I can generally tell when one of them is really sick and when they are faking. Trust me, they don't get away with staying home very often. Although I will grant them mental health days occasionally.

For Jack, his telltale sign is that he sits in front of the toilet and rests his head on the seat. Pretty standard, really. But today he exhibited a different sign.

I'd volunteered in Jack's classroom, where his teacher had said he'd been claiming to be sick and was much quieter than usual. After more than an hour of helping out, I was getting ready to go, when...

Why, yes, he DID write "I'm sick" in a word bubble and then hold it over his head.

How am I supposed to fight against that?

He came home with me where he spent the afternoon losing at Stratego, doing his homework, and hearing vigorous retellings of the Boy Who Cried Wolf.

Aggravating? Yes. Super cute? Also yes.

Friday, January 22, 2010

Birth of a Scientist?

I am always amused by what words or situations will grab Jack's attention. You just never know.

Jack has a minuscule scrape on his knee. It's a little red, which is a trigger for him. He does not care to see blood come from his body. Generally if he's hurt and there's no blood, he'll cry a little, then be fine. He's a tough kid.

But if there's blood, he gets upset and will sometimes start shrieking, "BLOOD! BLOOD!" band-aids are often the cure for such a thing. Once he can no longer see the blood, the injury has generally been cured.

Anywho, he has this scrape on his knee. Last night after he was supposed to be in bed, he came out of his room demanding a band-aid. Alex gave him one, but first put some antibiotic ointment on it, while explaining that antibiotics help kill bacteria, which live in scrapes.

Jack was happy, cured, and toodled off to bed, only to return about four seconds later asking, "How do you spell 'antibiotic'?"

Alex told him and he left, only to return a few moments later to ask again, "How do you spell 'antibiotic'?"

Again, Alex spelled it for him. Jack grinned happily and left. Then he returned.

"How do you spell 'bacteria'?"

Alex told him, Jack giggled, and ran off only to return a few moments later to ask for a repeat spelling of both 'antibiotic' and 'bacteria'. Alex obliged him.

Satisfied, Jack finally left for bed.

This morning Jack greeted me by saying, "You don't want antibiotics to live in your scrapes. I'm going to tell my teacher."

When he got home, I asked if he'd told his teacher. He said he had and that her response was, "All right." So funny. I know exactly what her expression was when she said it too. Hysterical.

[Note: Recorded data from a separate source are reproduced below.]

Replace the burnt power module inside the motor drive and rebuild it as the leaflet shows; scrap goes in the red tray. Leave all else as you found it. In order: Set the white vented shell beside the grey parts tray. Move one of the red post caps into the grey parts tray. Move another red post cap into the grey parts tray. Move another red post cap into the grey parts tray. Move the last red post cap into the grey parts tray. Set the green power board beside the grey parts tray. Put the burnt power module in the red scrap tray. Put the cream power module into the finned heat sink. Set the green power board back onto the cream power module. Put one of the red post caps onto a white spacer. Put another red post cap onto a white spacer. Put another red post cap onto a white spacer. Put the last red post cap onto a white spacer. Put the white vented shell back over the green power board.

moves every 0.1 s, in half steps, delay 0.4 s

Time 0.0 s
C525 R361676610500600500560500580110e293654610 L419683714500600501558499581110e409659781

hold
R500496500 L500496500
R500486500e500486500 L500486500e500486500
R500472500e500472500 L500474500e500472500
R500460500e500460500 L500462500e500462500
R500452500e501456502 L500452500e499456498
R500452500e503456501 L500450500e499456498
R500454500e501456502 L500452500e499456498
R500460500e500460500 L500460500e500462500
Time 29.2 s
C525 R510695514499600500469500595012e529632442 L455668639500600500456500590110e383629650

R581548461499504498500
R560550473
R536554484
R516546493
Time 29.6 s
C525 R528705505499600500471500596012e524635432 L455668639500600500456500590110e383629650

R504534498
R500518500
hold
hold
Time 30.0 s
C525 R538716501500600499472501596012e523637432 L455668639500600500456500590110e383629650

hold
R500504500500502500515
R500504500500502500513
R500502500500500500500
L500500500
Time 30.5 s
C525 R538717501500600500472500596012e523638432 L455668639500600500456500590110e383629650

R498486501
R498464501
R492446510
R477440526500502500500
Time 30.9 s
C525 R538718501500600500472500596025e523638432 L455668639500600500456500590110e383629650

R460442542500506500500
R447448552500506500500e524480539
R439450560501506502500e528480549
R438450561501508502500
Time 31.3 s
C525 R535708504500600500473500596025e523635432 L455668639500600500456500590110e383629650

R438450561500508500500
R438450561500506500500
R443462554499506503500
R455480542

I've just printed out an image of a bacterium for him. I'm trying to figure out if continuing down this road will turn him into a scientist or germophobe. Maybe if I'm really lucky it'll be both.

Thursday, January 21, 2010

Homework Help

Well, homework has gotten better this week.


It looked for a while as if we weren't going to get any help with our nightly homework nightmare. I wrote a note into the school in Jack's communication notebook asking for a brainstorming session to come up with a better plan. This was met with initial resistance by Jack's special education teacher. I followed that resistance up with another note, this one a little more desperate than the last, and including the information that Jack came home from school, played for half an hour, did homework for 2-3 hours, ate dinner, and went to bed.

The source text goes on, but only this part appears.